Nonsteroidal anti-inflammatory drugs (NSAIDs) are the most widely used drugs in the United States. Ulcers are found at endoscopy in 15% to 30% of patients using NSAIDs regularly. The annual incidence of upper gastrointestinal (GI) complications such as bleeding with regular NSAID use is approximately 1.0% to 1.5%, whereas the annual rate of upper GI clinical events (complicated plus symptomatic uncomplicated ulcers) is approximately 2.5% to 4.5%. Upper GI symptoms such as dyspepsia also occur in many patients taking NSAIDs--at a relative risk of about 1.5 to 2 compared with that in patients without NSAID use. Important risk factors for upper GI clinical events include older age, prior history of upper GI events, use of corticosteroids or anticoagulants, and high-dose or multiple NSAIDs (including NSAID plus low-dose aspirin). Lower GI clinical events such as bleeding may also occur with NSAIDs, although they are less common and less well studied than upper GI events. The decision to employ a protective strategy to decrease NSAID-associated GI clinical events is based on risk stratification. Strategies employed include the use of non-NSAID analgesics, use of lowest effective dose of NSAID, use of medical cotherapy (eg, proton pump inhibitor, misoprostol), or use of coxibs.

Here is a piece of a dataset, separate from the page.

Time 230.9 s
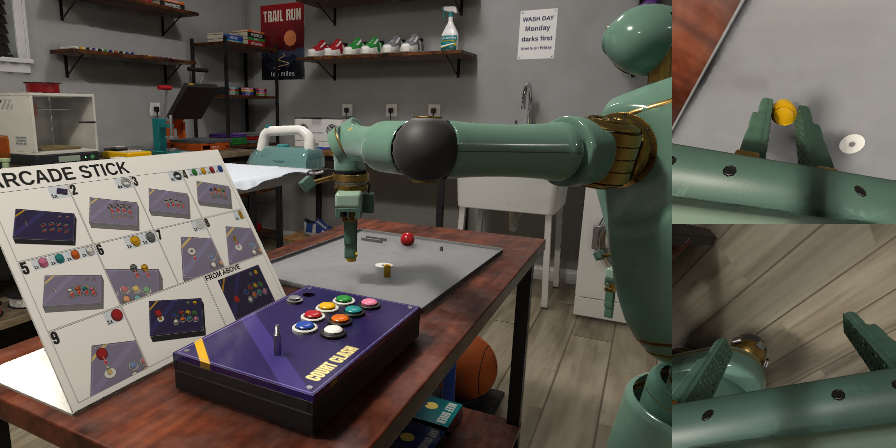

非甾体抗炎药(NSAIDs)是美国使用最广泛的药物。在内镜检查中,15%至30%经常使用NSAIDs的患者会发现溃疡。定期使用NSAIDs时,上消化道(GI)并发症(如出血)的年发生率约为1.0%至1.5%,而上消化道临床事件(复杂溃疡加有症状的非复杂溃疡)的年发生率约为2.5%至4.5%。许多服用NSAIDs的患者也会出现消化不良等上消化道症状,与未使用NSAIDs的患者相比,相对风险约为1.5至2。上消化道临床事件的重要风险因素包括老年、上消化道事件既往史、使用皮质类固醇或抗凝剂,以及高剂量或多种NSAIDs(包括NSAIDs加低剂量阿司匹林)。NSAIDs也可能发生下消化道临床事件,如出血,尽管它们比上消化道事件更少见且研究较少。采用保护策略以减少NSAIDs相关的胃肠道临床事件的决策基于风险分层。采用的策略包括使用非NSAID镇痛药、使用最低有效剂量的NSAID、使用药物联合治疗(如质子泵抑制剂、米索前列醇)或使用环氧化酶-2(COX-2)抑制剂。